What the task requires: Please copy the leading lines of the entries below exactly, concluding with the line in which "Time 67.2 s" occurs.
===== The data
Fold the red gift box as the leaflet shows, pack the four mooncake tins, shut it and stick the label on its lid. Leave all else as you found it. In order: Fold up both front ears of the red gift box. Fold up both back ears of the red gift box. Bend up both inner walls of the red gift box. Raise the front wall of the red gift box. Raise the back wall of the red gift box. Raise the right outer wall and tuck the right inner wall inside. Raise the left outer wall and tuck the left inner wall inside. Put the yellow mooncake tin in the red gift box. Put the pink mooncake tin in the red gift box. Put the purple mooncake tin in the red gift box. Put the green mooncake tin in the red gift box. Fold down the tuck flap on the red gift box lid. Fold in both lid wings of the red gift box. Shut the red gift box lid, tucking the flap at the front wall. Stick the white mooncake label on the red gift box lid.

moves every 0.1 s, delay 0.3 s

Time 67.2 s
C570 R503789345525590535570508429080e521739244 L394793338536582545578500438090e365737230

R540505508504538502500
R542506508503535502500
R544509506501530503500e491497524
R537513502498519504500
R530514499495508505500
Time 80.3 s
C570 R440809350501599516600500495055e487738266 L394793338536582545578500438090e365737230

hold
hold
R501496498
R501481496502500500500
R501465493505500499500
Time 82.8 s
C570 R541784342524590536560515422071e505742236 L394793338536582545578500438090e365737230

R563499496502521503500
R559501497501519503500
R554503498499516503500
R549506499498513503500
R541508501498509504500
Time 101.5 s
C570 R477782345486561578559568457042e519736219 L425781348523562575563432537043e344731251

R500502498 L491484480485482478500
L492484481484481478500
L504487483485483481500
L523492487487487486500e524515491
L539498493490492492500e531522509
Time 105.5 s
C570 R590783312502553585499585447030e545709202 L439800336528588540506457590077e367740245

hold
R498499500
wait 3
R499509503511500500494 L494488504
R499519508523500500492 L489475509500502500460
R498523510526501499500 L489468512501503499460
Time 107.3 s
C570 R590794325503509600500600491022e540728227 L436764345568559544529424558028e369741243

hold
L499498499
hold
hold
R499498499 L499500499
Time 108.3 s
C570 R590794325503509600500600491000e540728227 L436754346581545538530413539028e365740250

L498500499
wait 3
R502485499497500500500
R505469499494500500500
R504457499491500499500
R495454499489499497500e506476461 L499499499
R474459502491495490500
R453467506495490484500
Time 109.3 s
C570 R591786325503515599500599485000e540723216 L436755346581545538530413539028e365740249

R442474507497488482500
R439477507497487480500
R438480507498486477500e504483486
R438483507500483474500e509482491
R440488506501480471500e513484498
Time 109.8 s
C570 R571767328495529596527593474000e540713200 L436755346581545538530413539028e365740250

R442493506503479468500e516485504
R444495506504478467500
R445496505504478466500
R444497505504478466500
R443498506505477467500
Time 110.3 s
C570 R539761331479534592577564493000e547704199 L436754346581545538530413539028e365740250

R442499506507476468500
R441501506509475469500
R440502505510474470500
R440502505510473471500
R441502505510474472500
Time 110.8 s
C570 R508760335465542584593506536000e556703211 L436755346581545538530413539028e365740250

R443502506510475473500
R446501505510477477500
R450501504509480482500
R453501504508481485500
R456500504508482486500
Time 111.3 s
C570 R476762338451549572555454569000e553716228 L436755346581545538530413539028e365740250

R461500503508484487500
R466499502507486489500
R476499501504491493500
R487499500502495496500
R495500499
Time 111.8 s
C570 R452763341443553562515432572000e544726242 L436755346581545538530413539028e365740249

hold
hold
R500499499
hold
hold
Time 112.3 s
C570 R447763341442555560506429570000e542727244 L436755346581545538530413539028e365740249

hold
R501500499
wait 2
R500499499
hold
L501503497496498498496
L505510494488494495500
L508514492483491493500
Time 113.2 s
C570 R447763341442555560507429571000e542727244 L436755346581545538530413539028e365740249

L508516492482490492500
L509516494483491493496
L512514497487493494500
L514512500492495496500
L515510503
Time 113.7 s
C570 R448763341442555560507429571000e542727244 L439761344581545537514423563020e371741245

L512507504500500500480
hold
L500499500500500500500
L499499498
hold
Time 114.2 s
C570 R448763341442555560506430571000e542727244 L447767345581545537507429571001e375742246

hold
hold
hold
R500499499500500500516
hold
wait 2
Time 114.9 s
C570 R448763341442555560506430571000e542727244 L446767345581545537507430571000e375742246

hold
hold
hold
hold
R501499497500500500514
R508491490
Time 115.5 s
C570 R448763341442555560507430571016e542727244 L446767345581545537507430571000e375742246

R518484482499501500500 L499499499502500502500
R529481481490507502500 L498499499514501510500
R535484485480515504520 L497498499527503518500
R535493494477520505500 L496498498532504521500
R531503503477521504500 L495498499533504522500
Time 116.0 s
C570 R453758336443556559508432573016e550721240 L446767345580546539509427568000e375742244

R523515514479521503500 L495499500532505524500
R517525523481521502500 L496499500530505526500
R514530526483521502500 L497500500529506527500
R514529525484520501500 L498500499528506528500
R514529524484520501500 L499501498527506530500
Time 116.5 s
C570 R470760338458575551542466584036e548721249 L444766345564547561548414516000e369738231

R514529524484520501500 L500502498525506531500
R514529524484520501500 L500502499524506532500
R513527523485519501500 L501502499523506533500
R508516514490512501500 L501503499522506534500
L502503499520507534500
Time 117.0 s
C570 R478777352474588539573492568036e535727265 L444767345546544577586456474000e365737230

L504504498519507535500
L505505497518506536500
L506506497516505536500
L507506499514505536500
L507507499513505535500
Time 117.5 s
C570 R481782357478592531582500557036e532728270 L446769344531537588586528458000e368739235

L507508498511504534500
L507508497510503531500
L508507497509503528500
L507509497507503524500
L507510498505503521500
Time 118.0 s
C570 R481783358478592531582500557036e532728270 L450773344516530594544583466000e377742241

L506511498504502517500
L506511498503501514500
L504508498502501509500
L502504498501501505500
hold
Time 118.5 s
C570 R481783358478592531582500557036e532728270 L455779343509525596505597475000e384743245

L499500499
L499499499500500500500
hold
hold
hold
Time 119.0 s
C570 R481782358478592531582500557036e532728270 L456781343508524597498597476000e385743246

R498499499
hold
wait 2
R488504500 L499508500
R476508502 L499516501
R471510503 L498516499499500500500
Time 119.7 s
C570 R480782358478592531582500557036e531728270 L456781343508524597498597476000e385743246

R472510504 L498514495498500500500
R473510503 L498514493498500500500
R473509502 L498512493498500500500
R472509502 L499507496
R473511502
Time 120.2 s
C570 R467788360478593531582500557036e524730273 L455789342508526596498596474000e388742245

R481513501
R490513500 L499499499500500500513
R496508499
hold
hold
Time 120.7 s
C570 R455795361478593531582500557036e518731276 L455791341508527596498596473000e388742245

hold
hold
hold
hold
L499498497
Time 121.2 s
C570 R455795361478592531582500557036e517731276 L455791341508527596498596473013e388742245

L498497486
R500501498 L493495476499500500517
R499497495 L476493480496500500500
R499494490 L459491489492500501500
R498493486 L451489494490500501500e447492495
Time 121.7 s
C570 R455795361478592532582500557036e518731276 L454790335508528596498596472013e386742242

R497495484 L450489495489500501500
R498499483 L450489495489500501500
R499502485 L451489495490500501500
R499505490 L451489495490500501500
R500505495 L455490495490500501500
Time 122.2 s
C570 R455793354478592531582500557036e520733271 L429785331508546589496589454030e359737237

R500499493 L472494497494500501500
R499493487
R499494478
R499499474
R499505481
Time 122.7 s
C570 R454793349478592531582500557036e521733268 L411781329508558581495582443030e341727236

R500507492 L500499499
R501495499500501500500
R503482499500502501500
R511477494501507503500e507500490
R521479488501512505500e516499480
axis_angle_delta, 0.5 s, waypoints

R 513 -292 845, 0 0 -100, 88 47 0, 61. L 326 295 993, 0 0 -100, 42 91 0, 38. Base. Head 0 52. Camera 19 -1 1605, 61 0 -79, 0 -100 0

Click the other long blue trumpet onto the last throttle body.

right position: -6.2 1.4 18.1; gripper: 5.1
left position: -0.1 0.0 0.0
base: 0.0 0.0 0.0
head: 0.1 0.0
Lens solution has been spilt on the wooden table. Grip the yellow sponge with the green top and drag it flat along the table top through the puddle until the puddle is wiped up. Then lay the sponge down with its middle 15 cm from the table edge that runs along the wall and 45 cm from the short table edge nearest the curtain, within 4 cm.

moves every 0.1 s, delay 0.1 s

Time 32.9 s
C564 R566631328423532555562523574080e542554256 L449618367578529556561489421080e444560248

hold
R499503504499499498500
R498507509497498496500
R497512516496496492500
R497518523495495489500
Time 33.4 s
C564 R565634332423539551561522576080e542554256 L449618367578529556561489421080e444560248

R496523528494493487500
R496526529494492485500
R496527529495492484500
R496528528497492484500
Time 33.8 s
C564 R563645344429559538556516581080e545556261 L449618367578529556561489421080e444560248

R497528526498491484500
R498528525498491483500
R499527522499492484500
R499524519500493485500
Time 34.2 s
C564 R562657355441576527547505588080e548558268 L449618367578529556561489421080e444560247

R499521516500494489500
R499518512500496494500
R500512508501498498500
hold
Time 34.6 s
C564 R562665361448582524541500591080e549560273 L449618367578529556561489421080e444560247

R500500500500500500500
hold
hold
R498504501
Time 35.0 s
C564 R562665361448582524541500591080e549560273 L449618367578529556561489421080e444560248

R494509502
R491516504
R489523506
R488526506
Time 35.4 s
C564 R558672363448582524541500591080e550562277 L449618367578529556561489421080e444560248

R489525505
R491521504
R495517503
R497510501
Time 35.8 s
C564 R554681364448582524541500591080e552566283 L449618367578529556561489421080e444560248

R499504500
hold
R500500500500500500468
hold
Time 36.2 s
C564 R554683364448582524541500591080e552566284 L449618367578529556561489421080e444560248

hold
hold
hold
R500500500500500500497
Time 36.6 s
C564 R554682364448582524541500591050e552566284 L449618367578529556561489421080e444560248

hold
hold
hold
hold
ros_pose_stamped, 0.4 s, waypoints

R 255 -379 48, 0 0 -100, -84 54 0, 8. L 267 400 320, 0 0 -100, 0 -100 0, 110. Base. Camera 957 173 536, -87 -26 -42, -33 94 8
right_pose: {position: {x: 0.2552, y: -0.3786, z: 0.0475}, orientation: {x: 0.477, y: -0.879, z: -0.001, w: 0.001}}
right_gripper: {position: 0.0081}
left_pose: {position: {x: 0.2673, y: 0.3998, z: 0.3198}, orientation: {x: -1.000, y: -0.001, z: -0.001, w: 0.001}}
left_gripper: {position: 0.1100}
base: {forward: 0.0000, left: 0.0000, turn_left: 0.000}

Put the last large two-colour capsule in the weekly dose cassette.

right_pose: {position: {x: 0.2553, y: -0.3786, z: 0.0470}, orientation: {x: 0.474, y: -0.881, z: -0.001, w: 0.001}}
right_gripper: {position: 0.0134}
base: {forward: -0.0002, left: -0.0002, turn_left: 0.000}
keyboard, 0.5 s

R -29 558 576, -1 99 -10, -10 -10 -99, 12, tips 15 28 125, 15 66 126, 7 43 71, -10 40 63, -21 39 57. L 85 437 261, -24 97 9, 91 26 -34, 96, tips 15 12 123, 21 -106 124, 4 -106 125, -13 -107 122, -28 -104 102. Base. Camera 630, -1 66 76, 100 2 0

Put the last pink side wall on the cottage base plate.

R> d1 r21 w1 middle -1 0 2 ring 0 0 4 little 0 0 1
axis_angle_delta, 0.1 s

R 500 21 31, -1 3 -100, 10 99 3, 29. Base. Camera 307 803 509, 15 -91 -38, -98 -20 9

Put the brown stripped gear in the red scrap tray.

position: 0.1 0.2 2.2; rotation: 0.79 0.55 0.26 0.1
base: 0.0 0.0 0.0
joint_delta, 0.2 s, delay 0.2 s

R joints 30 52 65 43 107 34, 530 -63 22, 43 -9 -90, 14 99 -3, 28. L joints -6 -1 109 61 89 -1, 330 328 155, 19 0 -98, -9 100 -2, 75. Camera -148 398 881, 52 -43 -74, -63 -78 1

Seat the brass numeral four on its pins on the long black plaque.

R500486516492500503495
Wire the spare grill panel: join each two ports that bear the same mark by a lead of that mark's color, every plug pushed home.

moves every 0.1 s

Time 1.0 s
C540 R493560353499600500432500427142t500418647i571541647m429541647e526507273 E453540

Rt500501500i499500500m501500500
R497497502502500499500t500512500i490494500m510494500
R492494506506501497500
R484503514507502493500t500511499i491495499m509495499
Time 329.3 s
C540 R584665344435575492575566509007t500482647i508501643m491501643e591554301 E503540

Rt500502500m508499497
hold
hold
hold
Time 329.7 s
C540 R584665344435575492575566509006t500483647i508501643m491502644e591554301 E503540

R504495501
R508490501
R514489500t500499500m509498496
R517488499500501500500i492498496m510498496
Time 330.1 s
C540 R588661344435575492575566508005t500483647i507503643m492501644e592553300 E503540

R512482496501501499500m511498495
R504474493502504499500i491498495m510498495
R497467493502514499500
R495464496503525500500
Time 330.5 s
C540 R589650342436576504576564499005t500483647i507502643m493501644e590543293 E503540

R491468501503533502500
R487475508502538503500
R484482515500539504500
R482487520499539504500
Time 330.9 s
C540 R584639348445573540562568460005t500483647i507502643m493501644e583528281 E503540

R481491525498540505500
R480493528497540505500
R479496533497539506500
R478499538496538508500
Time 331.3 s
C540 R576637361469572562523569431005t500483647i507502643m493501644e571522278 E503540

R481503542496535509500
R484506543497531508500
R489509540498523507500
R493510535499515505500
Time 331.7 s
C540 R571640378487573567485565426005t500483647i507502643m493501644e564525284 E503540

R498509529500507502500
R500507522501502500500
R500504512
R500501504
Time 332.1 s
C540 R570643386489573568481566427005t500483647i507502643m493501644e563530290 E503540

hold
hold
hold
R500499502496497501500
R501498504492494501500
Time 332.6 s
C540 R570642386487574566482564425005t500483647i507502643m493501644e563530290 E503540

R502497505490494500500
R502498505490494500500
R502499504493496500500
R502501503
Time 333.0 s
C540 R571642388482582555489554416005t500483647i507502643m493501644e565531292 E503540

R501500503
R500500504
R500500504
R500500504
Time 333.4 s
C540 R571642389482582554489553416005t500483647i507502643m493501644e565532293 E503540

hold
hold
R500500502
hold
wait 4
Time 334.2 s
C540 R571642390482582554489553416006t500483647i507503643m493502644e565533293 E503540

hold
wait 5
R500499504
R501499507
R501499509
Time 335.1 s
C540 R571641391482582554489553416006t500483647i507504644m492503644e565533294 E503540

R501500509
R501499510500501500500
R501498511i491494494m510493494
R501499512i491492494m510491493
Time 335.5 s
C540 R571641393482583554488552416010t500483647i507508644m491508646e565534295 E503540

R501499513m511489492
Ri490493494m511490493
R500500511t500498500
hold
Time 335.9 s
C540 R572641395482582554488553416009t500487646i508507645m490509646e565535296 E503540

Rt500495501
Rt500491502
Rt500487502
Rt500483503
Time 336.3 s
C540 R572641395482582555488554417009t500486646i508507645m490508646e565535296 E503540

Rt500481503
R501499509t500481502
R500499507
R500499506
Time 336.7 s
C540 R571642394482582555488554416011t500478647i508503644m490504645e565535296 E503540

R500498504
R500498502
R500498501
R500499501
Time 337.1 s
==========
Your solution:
Fold the red gift box as the leaflet shows, pack the four mooncake tins, shut it and stick the label on its lid. Leave all else as you found it. In order: Fold up both front ears of the red gift box. Fold up both back ears of the red gift box. Bend up both inner walls of the red gift box. Raise the front wall of the red gift box. Raise the back wall of the red gift box. Raise the right outer wall and tuck the right inner wall inside. Raise the left outer wall and tuck the left inner wall inside. Put the yellow mooncake tin in the red gift box. Put the pink mooncake tin in the red gift box. Put the purple mooncake tin in the red gift box. Put the green mooncake tin in the red gift box. Fold down the tuck flap on the red gift box lid. Fold in both lid wings of the red gift box. Shut the red gift box lid, tucking the flap at the front wall. Stick the white mooncake label on the red gift box lid.

moves every 0.1 s, delay 0.3 s

Time 67.2 s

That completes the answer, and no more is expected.